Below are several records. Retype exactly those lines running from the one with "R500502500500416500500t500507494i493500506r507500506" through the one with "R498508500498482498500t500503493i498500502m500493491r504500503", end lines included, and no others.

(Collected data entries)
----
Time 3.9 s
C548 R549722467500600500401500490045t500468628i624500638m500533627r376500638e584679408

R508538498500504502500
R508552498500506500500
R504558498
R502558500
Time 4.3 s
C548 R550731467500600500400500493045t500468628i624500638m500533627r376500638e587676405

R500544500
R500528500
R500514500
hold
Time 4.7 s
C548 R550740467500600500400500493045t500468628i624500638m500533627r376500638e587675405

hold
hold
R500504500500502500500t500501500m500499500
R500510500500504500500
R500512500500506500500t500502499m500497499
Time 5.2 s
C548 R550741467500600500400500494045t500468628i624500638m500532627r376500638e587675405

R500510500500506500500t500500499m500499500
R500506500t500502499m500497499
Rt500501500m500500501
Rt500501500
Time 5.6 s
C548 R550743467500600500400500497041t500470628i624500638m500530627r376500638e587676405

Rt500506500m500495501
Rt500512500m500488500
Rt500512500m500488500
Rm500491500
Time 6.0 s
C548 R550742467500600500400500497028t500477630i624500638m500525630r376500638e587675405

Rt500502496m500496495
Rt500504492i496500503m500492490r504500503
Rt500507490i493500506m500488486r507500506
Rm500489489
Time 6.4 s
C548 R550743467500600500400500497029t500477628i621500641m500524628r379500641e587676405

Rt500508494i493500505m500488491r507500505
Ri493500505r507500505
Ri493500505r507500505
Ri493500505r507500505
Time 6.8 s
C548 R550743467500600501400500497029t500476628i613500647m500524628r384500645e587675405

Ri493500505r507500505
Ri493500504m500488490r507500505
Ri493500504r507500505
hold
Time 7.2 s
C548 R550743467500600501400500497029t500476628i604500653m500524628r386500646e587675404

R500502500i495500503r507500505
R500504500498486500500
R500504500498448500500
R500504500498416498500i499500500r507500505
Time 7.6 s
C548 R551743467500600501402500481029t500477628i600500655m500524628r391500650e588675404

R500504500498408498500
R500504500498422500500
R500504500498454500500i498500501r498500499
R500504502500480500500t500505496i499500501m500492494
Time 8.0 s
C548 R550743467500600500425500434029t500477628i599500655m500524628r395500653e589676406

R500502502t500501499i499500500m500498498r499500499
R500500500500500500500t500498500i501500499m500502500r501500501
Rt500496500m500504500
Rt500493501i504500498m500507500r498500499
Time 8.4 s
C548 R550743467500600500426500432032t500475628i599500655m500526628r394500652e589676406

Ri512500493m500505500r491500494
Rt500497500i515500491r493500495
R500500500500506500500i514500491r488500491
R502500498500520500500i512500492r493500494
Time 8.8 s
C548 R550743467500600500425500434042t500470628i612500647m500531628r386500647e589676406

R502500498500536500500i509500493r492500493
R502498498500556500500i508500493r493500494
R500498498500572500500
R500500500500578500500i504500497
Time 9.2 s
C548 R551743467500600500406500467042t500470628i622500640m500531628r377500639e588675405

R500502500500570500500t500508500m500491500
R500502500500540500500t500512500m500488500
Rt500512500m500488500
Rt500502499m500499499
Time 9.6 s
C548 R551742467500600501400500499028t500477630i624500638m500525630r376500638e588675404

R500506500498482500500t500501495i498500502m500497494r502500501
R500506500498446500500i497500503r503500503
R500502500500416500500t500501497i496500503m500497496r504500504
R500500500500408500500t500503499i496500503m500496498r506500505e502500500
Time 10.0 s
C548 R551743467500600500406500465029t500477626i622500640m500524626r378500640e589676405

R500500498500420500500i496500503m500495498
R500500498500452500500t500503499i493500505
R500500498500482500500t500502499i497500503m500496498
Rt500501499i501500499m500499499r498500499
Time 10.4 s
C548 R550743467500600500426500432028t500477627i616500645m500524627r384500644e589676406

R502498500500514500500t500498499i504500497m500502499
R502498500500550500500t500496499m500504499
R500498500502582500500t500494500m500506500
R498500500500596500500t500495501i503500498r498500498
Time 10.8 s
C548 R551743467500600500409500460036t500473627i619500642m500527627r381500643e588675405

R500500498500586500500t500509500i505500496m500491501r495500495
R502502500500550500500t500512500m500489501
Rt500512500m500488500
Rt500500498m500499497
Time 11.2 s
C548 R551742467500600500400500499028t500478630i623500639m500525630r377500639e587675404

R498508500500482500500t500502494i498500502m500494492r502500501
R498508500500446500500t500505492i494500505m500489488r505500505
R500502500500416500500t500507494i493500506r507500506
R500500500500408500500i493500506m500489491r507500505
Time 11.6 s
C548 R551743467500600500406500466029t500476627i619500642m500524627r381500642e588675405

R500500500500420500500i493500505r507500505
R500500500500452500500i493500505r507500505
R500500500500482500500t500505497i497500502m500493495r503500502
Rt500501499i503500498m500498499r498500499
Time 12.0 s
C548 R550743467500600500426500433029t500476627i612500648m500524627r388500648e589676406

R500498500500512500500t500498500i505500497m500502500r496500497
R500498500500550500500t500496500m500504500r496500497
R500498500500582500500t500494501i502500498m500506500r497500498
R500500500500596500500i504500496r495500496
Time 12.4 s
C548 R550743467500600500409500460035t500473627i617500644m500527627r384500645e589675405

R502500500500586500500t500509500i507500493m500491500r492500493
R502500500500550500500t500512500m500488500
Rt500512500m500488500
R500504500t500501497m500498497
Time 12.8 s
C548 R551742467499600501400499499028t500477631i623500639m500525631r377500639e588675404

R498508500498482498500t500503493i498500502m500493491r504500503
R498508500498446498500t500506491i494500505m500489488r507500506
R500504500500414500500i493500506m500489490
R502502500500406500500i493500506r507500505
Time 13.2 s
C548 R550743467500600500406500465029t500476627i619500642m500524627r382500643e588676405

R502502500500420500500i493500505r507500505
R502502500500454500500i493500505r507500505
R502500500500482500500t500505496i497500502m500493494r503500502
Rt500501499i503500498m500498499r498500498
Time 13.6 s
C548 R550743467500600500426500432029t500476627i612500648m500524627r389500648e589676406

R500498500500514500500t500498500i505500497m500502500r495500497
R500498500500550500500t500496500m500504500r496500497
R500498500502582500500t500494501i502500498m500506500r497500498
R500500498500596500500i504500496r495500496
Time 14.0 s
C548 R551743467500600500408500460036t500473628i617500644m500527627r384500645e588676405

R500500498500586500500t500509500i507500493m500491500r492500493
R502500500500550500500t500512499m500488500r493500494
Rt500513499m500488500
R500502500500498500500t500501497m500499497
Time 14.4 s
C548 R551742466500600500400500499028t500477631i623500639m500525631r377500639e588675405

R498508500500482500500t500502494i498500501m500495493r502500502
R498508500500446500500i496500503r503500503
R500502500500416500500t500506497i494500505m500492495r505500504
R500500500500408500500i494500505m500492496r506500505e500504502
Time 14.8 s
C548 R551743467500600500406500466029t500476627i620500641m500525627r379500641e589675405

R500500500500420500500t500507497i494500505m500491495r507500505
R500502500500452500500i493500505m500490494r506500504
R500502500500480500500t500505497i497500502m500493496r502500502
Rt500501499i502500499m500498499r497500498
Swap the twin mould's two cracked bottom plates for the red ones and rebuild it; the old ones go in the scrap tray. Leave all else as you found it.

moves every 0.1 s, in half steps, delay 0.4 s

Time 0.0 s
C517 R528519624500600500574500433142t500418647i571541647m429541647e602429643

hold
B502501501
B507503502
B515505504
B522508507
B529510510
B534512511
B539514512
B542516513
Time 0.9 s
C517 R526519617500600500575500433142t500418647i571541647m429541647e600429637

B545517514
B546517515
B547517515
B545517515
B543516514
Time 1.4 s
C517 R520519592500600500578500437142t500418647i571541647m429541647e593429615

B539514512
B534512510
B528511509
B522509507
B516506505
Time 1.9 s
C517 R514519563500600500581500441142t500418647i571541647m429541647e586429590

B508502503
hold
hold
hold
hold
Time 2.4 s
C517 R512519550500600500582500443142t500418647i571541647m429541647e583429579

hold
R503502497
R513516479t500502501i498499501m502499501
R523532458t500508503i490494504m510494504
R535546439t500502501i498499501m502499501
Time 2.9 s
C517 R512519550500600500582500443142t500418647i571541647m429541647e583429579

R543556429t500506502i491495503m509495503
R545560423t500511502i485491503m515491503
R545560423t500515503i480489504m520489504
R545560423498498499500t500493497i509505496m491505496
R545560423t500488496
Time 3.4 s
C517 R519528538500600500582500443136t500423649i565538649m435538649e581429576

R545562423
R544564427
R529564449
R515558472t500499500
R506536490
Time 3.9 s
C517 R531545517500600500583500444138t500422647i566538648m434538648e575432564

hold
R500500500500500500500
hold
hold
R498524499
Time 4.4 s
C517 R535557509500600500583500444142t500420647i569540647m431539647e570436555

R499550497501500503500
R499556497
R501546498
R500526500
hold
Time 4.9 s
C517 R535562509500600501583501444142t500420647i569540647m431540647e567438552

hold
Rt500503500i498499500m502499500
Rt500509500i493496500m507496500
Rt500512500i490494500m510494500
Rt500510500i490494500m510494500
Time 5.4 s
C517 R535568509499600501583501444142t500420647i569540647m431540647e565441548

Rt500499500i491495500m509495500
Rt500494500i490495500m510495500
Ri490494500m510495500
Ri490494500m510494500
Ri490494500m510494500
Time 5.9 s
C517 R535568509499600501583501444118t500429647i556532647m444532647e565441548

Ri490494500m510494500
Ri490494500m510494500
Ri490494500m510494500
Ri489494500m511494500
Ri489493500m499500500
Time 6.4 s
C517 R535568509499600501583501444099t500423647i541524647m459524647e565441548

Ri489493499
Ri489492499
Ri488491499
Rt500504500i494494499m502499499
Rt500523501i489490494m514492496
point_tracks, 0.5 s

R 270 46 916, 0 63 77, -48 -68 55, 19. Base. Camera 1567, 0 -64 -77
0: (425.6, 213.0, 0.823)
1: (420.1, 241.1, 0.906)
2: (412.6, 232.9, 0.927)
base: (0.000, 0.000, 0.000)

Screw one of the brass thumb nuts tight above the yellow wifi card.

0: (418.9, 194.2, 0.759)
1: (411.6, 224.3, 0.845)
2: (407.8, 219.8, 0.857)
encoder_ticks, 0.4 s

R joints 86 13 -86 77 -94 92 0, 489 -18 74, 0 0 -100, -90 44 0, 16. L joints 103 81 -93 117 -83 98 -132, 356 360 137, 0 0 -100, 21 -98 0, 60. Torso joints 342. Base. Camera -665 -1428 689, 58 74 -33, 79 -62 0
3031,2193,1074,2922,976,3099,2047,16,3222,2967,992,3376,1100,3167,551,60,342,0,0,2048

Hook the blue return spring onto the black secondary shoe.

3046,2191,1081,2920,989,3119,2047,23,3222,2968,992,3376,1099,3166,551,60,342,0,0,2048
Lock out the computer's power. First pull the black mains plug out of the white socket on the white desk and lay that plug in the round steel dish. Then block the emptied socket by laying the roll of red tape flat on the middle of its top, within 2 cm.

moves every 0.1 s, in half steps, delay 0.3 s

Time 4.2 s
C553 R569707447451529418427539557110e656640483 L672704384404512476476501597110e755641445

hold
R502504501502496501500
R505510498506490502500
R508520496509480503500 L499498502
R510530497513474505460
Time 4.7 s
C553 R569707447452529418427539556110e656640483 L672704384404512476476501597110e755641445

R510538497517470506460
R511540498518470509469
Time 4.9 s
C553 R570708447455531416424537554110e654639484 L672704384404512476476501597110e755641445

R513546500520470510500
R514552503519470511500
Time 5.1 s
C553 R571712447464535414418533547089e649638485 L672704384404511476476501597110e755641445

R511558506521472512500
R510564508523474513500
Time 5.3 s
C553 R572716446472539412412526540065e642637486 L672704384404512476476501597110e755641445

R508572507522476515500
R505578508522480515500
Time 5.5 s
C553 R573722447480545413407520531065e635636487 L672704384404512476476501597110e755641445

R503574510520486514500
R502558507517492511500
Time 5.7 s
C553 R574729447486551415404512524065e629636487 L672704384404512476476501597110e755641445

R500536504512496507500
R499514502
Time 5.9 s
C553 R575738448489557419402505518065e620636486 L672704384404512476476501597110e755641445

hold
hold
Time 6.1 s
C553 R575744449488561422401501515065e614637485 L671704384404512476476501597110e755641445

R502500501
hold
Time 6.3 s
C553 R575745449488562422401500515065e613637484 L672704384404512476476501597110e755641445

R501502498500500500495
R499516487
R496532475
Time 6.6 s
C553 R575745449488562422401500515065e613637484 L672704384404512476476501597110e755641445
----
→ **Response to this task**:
R500502500500416500500t500507494i493500506r507500506
R500500500500408500500i493500506m500489491r507500505
Time 11.6 s
C548 R551743467500600500406500466029t500476627i619500642m500524627r381500642e588675405

R500500500500420500500i493500505r507500505
R500500500500452500500i493500505r507500505
R500500500500482500500t500505497i497500502m500493495r503500502
Rt500501499i503500498m500498499r498500499
Time 12.0 s
C548 R550743467500600500426500433029t500476627i612500648m500524627r388500648e589676406

R500498500500512500500t500498500i505500497m500502500r496500497
R500498500500550500500t500496500m500504500r496500497
R500498500500582500500t500494501i502500498m500506500r497500498
R500500500500596500500i504500496r495500496
Time 12.4 s
C548 R550743467500600500409500460035t500473627i617500644m500527627r384500645e589675405

R502500500500586500500t500509500i507500493m500491500r492500493
R502500500500550500500t500512500m500488500
Rt500512500m500488500
R500504500t500501497m500498497
Time 12.8 s
C548 R551742467499600501400499499028t500477631i623500639m500525631r377500639e588675404

R498508500498482498500t500503493i498500502m500493491r504500503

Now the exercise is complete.